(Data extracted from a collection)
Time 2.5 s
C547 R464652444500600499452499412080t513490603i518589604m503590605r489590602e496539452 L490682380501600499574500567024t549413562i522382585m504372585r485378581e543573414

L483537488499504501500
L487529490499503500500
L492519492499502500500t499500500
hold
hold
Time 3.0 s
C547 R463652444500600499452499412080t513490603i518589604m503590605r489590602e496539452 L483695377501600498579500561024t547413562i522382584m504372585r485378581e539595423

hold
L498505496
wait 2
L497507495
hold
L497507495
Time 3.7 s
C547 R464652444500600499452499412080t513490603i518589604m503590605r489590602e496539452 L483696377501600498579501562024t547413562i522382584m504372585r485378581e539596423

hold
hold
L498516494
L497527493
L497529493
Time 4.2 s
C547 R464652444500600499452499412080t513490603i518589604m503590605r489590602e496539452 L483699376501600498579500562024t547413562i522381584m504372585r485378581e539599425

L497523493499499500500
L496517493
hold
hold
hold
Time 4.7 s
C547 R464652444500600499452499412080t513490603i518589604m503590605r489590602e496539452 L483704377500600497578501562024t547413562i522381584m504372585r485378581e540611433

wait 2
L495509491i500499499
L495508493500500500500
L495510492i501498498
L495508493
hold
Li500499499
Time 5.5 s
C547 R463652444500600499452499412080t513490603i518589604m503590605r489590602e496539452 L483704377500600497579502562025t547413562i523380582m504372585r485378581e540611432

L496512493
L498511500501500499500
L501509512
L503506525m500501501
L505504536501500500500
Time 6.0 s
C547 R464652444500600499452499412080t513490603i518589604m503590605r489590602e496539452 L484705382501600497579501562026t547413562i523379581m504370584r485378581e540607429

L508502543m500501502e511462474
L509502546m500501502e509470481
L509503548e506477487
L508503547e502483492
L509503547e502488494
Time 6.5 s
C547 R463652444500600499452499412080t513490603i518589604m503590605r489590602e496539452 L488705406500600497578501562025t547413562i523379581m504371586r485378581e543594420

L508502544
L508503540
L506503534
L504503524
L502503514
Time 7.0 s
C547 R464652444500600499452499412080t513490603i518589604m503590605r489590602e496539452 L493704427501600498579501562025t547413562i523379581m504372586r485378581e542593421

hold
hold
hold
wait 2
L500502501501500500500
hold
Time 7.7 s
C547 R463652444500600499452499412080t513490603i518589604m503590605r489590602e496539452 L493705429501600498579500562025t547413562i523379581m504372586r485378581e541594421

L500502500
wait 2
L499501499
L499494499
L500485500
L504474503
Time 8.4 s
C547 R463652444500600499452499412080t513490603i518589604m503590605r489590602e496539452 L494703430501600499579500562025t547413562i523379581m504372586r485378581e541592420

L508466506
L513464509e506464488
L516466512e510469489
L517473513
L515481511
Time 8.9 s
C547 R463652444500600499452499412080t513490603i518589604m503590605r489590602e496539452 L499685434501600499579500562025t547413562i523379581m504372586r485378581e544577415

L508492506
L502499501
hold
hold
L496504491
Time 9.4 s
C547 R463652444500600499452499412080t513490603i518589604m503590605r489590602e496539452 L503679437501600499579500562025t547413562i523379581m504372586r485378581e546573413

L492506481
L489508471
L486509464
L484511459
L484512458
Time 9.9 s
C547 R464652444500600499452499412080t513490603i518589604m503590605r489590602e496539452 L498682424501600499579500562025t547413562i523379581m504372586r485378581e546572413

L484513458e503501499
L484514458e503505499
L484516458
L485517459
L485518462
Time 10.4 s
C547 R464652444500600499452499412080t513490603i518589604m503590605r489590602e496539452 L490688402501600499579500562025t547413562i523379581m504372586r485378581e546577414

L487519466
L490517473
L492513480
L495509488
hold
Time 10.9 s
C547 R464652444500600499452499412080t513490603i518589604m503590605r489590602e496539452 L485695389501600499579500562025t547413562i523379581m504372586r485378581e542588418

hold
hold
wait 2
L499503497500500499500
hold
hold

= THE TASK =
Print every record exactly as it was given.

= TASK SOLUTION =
Time 2.5 s
C547 R464652444500600499452499412080t513490603i518589604m503590605r489590602e496539452 L490682380501600499574500567024t549413562i522382585m504372585r485378581e543573414

L483537488499504501500
L487529490499503500500
L492519492499502500500t499500500
hold
hold
Time 3.0 s
C547 R463652444500600499452499412080t513490603i518589604m503590605r489590602e496539452 L483695377501600498579500561024t547413562i522382584m504372585r485378581e539595423

hold
L498505496
wait 2
L497507495
hold
L497507495
Time 3.7 s
C547 R464652444500600499452499412080t513490603i518589604m503590605r489590602e496539452 L483696377501600498579501562024t547413562i522382584m504372585r485378581e539596423

hold
hold
L498516494
L497527493
L497529493
Time 4.2 s
C547 R464652444500600499452499412080t513490603i518589604m503590605r489590602e496539452 L483699376501600498579500562024t547413562i522381584m504372585r485378581e539599425

L497523493499499500500
L496517493
hold
hold
hold
Time 4.7 s
C547 R464652444500600499452499412080t513490603i518589604m503590605r489590602e496539452 L483704377500600497578501562024t547413562i522381584m504372585r485378581e540611433

wait 2
L495509491i500499499
L495508493500500500500
L495510492i501498498
L495508493
hold
Li500499499
Time 5.5 s
C547 R463652444500600499452499412080t513490603i518589604m503590605r489590602e496539452 L483704377500600497579502562025t547413562i523380582m504372585r485378581e540611432

L496512493
L498511500501500499500
L501509512
L503506525m500501501
L505504536501500500500
Time 6.0 s
C547 R464652444500600499452499412080t513490603i518589604m503590605r489590602e496539452 L484705382501600497579501562026t547413562i523379581m504370584r485378581e540607429

L508502543m500501502e511462474
L509502546m500501502e509470481
L509503548e506477487
L508503547e502483492
L509503547e502488494
Time 6.5 s
C547 R463652444500600499452499412080t513490603i518589604m503590605r489590602e496539452 L488705406500600497578501562025t547413562i523379581m504371586r485378581e543594420

L508502544
L508503540
L506503534
L504503524
L502503514
Time 7.0 s
C547 R464652444500600499452499412080t513490603i518589604m503590605r489590602e496539452 L493704427501600498579501562025t547413562i523379581m504372586r485378581e542593421

hold
hold
hold
wait 2
L500502501501500500500
hold
Time 7.7 s
C547 R463652444500600499452499412080t513490603i518589604m503590605r489590602e496539452 L493705429501600498579500562025t547413562i523379581m504372586r485378581e541594421

L500502500
wait 2
L499501499
L499494499
L500485500
L504474503
Time 8.4 s
C547 R463652444500600499452499412080t513490603i518589604m503590605r489590602e496539452 L494703430501600499579500562025t547413562i523379581m504372586r485378581e541592420

L508466506
L513464509e506464488
L516466512e510469489
L517473513
L515481511
Time 8.9 s
C547 R463652444500600499452499412080t513490603i518589604m503590605r489590602e496539452 L499685434501600499579500562025t547413562i523379581m504372586r485378581e544577415

L508492506
L502499501
hold
hold
L496504491
Time 9.4 s
C547 R463652444500600499452499412080t513490603i518589604m503590605r489590602e496539452 L503679437501600499579500562025t547413562i523379581m504372586r485378581e546573413

L492506481
L489508471
L486509464
L484511459
L484512458
Time 9.9 s
C547 R464652444500600499452499412080t513490603i518589604m503590605r489590602e496539452 L498682424501600499579500562025t547413562i523379581m504372586r485378581e546572413

L484513458e503501499
L484514458e503505499
L484516458
L485517459
L485518462
Time 10.4 s
C547 R464652444500600499452499412080t513490603i518589604m503590605r489590602e496539452 L490688402501600499579500562025t547413562i523379581m504372586r485378581e546577414

L487519466
L490517473
L492513480
L495509488
hold
Time 10.9 s
C547 R464652444500600499452499412080t513490603i518589604m503590605r489590602e496539452 L485695389501600499579500562025t547413562i523379581m504372586r485378581e542588418

hold
hold
wait 2
L499503497500500499500
hold
hold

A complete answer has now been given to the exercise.